The Judiciary Committee investigating Kavanaugh will be questioning her
sometime soon -- maybe.
The mere accusation
was convincing enough for the more saintly of the stone throwers. After examining
the blurred outlines of the accusation, Blumenthal, Connecticut’s Attorney
General for more than 20 years, issued an obiter dictum in one of
his tweets: “I believe Dr. Ford. We have every reason to believe a
survivor who comes forward at great personal risk under hostile
scrutiny. We have every reason to doubt Judge Kavanaugh—after his evasive seemingly misleading testimony.” Blumenthal's unshakable belief was not the result
of evidence offered; the reader will note the artful and lawyerly placement of
the words “seemingly misleading” testimony. Kavanaugh's testimony,
delivered to the Judiciary Committee after a very lengthy and thorough
interrogation, did not convince Blumenthal -- because Connecticut's former Attorney General was never disposed to regard as convincing ANY
testimony save that of Kavanaugh's accusers.
In Blumenthal, the will to believe overcomes rationality and justice. And the will to believe is cousin to the will to persuade.
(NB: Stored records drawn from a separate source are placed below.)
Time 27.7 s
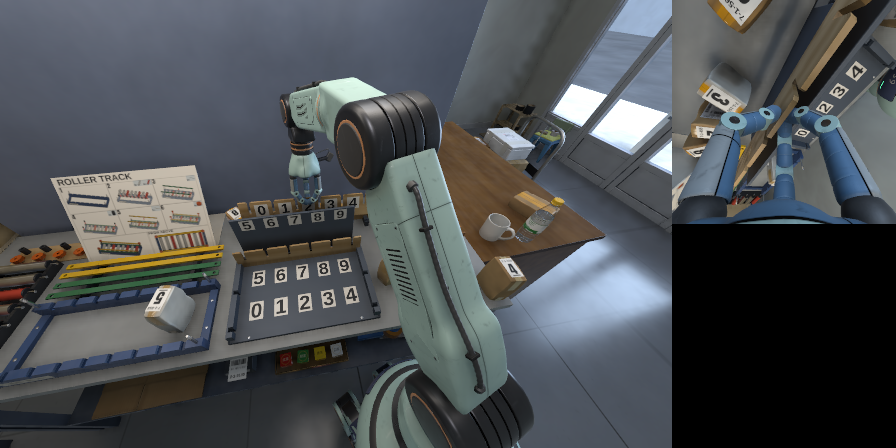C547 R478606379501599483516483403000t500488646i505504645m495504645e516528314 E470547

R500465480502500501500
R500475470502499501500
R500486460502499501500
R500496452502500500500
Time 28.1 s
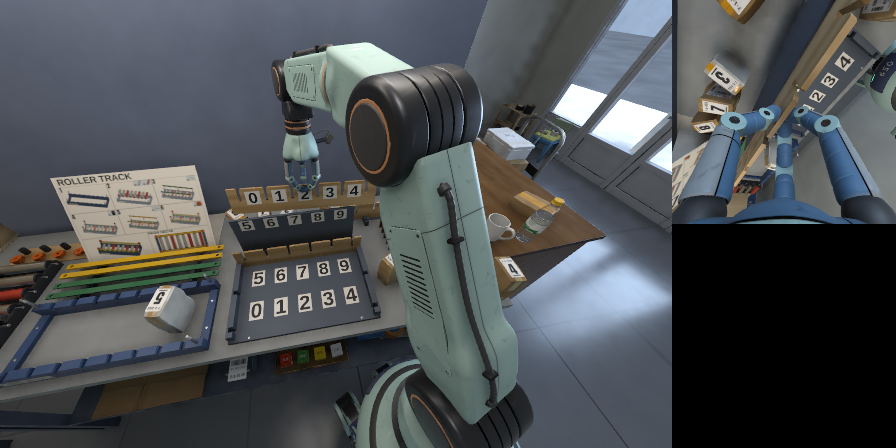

In Blumenthal, the will to believe overcomes rationality and justice. And the will to believe is cousin to the will to persuade.
“First the verdict,
then the trial,” said the Queen of Hearts in Lewis Carroll’s Alice's
Adventures in Wonderland. Blumenthal graduated to the Queen of
Hearts school of jurisprudence after having spent more than two decades as
Connecticut Attorney General, in which position his modus operandi was
unvarying: Blumenthal first made accusations against his targets in the media,
then tried his best, more often than not successfully, to encumber his victim’s
assets, so that the accused would not have the means to defend himself (or,
to be fair, herself ) from costly, seeming interminable
litigation. When Blumenthal moved from the Attorney General’s office to the
U.S. Senate, carrying all of his virtues and vices in his portmanteau, he
bequeathed to incoming Attorney General George Jepsen more than two hundred
cases that Jepsen quickly dismissed, freeing Blumenthal’s targets, wiser but
much poorer, from the litigation racks upon which they had been stretched.
It has been obvious
for some time that New York Senator Chuck Schumer and his political colluders
on the Judiciary Committee, Blumenthal and California Senator Dianne Feinstein,
have been intent on delaying a vote in the Senate to affirm or deny Trump’s nominee
to the high court. A delay past the November elections – assuming a blue wave
will put Democrats in charge of one or both houses of congress -- may give
progressive Democrats an opportunity to snuff ANY appointment made to ANY court
by Trump. Blumenthal has opposed all attempts to regulate his beloved Planned
Parenthood abortionists. It is, to say the least odd, to find the former Attorney General regulator-in-chief now passionately fulminating in
the Senate against bills that require abortionists to notify the parents of
children seeking abortions that their daughters may suffer a serious operation
by medical personnel who may not have visiting privileges at nearby hospitals.
Far more than the
sensible regulation of serious surgical procedures, Democrats fear the lengthening shadow of Justice Scalia, an originalist whose judicial philosophy embraces the
now heterodox notion that the best way to preserve the lauded constitutional
separation of powers is to require judges to adhere to constitutional prescriptions
as they had been understood by the architects of the U.S. Constitution.
Kavanaugh has said
numerous times during his testimony that he regards Roe v. Wade as settled law,
but Blumenthal, the senator from Planned Parenthood, continues to frighten pro-abortionists
with the notion that the settled law will be quickly unsettled if Kavanaugh is
elevated to the court. This hobgoblin of the progressive left has weakened
virtues and hideously strengthened vices.